実話であることを疑ってしまうほど、奇妙に狂ってしまい、神経がぶっとんでいる人々の繰り出す奇談、奇談、奇談のやま。
存在が不確かである霊関係の怪談集よりも、このような実際の人間に対する恐怖体験集は、首筋にじっとりと冷や汗をかくような、身近な恐怖を感じさせる。
とにかく、意味が分からないことがこわい。
なぜ、そんなことをするのだろう?と、いくら考えても分からない。
ふつうの人間では、考えもつかない奇行。凶行。そして、それがふいに、何の前触れも無く起こる恐怖。そして、結局犯人は捕まらない、事件は解決しない、という何とも言えない後味の悪さ・・・。

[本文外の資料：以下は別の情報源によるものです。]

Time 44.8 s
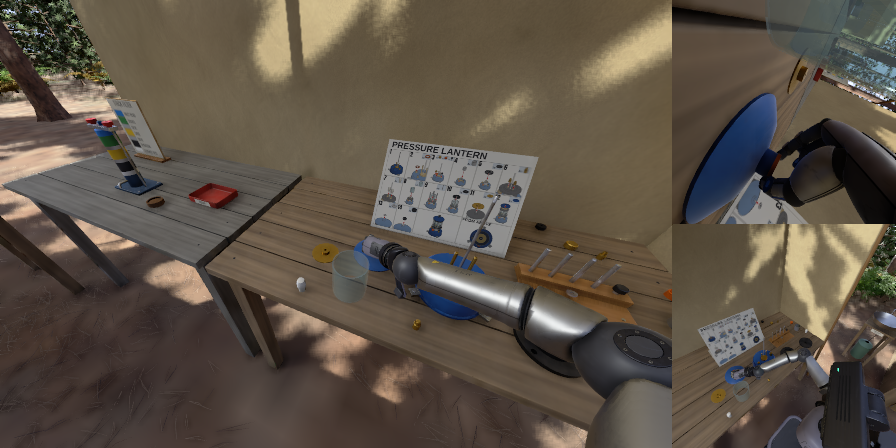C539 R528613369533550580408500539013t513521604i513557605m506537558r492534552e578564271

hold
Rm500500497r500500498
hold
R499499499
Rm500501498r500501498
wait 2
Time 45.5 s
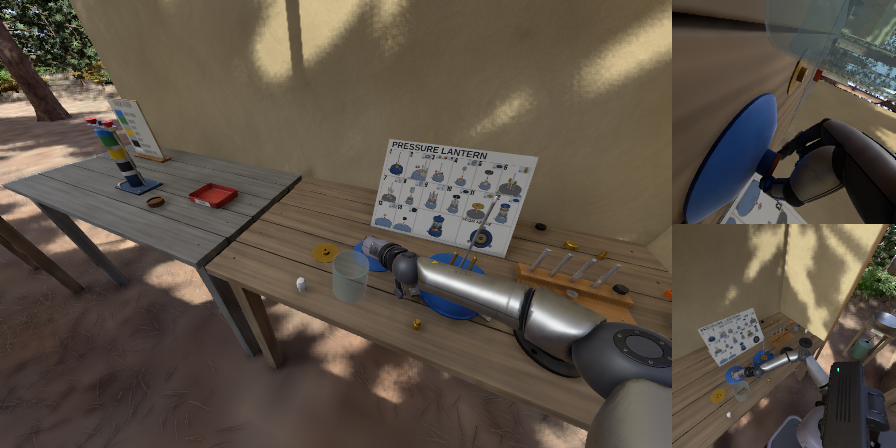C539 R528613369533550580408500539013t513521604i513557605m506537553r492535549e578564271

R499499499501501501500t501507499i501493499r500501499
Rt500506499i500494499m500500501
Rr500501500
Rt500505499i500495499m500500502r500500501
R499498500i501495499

この種の恐怖は凄いですね。おもしろかったと言えば、おもしろかったです。
しかし、恐怖もの慣れしていない人の場合、自分の身につまされるような、あまりにも「痛い」描写(本文中には目を覆いたくなるような残虐な行為が描かれている)や、忌み嫌われる蟲たち(ゴキブリやウジ)への拒否反応が出てしまうのではないかな?と思ったので星3つで。
それくらい、強烈な本でした。心して、手にとってください。